A First Course in Complex Analysis by Matthias Beck, Gerald Marchesi, Dennis Pixton, and Lucas Sabalka Ch 5.1

Questions about this corollary

(Cor 5.5) If f is differentiable in a region $G$, then f is infinitely differentiable in G, and all partials of $f$ with respect to $x$ and $y$ exist and are continuous.

  1. '$\color{blue}{\text{f is differentiable in a region $G$}}$'

Is this the same as '$f$ is holomorphic in a region $G$', but 'differentiable' is instead used for emphasis?

  1. '$\color{green}{\text{all partials of $f$ with respect to $x$ and $y$ exist and are continuous}}$'

Why are they continuous?

Here is what I tried. Pf: Firstly, $f_x=f'$, by Cauchy-Riemann, is continuous because $f'$ is differentiable because $f$ is infinitely differentiable. Then extend by induction that (from here) $$f_{x^{(k)}y^{(n-k)}} = \frac{1}{(-i)^{n-k}1^k}f^{(n)}$$ is continuous because $f^{(n)}$ is continuous because $f^{(n)}$ is differentiable. QED

  1. Does holomorphicity of $f$ imply continuity of $f'$ by Cor 5.5?
  1. Yes. See def of holomorphicity and regions. This is even true for 'an open subset' instead of 'a region'. It's indeed probably used for emphasis because one part of the consequent is infinite differentiability and the other part is about continuity of partial derivatives (rather than partial holomorphics, if there's even such a thing).

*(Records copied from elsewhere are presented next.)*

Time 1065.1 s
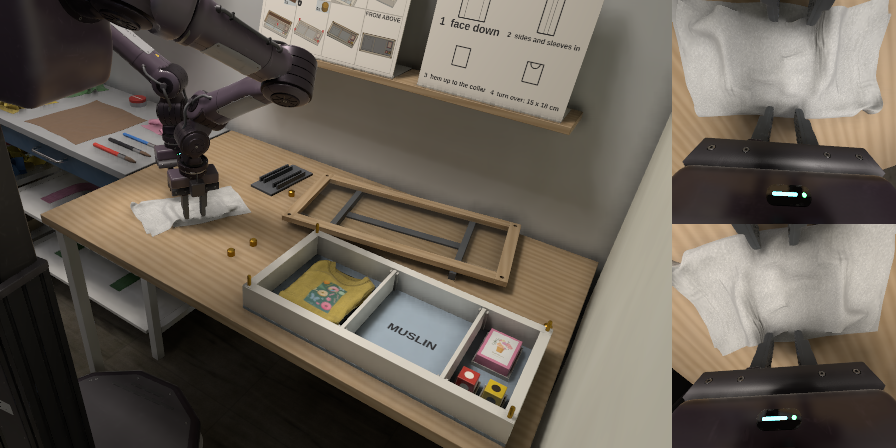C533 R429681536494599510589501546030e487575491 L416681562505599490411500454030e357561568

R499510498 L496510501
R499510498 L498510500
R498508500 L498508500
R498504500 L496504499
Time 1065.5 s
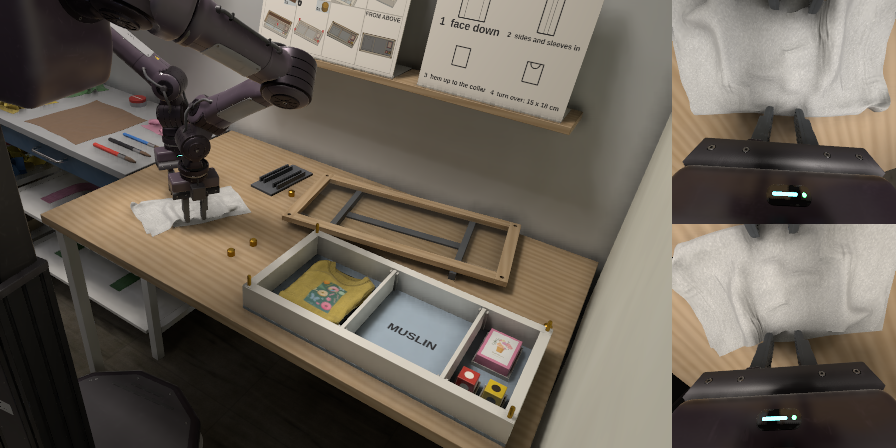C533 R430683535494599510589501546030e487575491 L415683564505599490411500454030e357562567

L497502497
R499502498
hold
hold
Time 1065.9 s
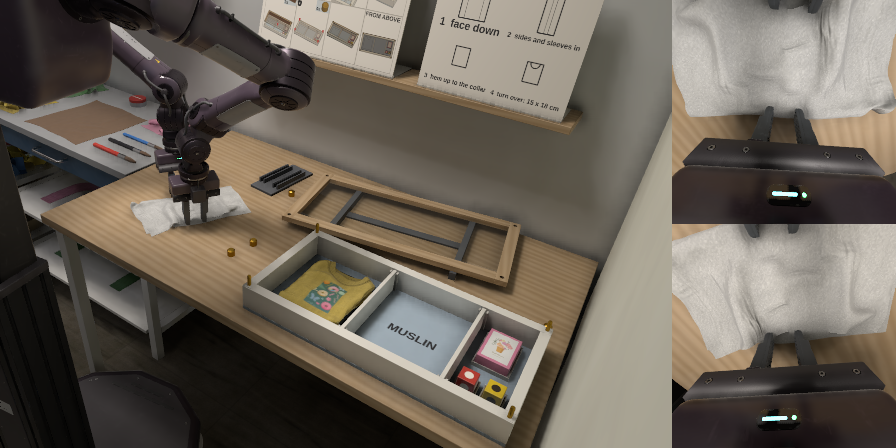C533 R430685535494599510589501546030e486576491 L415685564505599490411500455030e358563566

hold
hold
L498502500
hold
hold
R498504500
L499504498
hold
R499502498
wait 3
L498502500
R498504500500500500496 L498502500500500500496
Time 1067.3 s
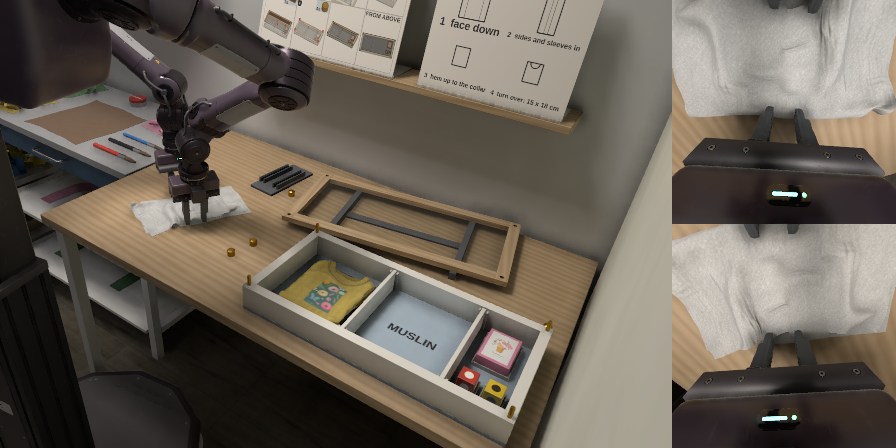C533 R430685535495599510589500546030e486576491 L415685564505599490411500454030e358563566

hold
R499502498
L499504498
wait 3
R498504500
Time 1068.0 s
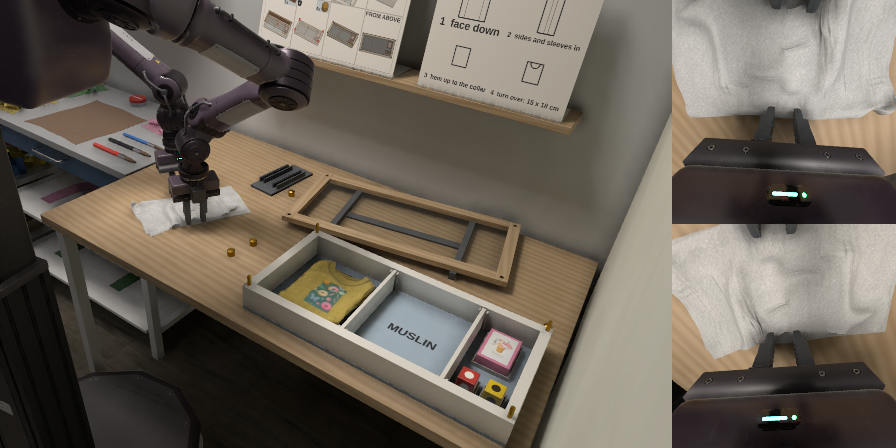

  2. Yes assuming the formula is right, but even without the formula, just refer to the text in red box in the paragraph before Cor 5.5: any sequence of partial derivatives is a constant times something differentiable, and thus a constant times something continuous.

  3. Yes. Speaking of new assumptions, Exer 4.25 seems to be missing positively oriented which Green's Thm requires but which Cor 4.20 to Cauchy's Thm does not assume or not.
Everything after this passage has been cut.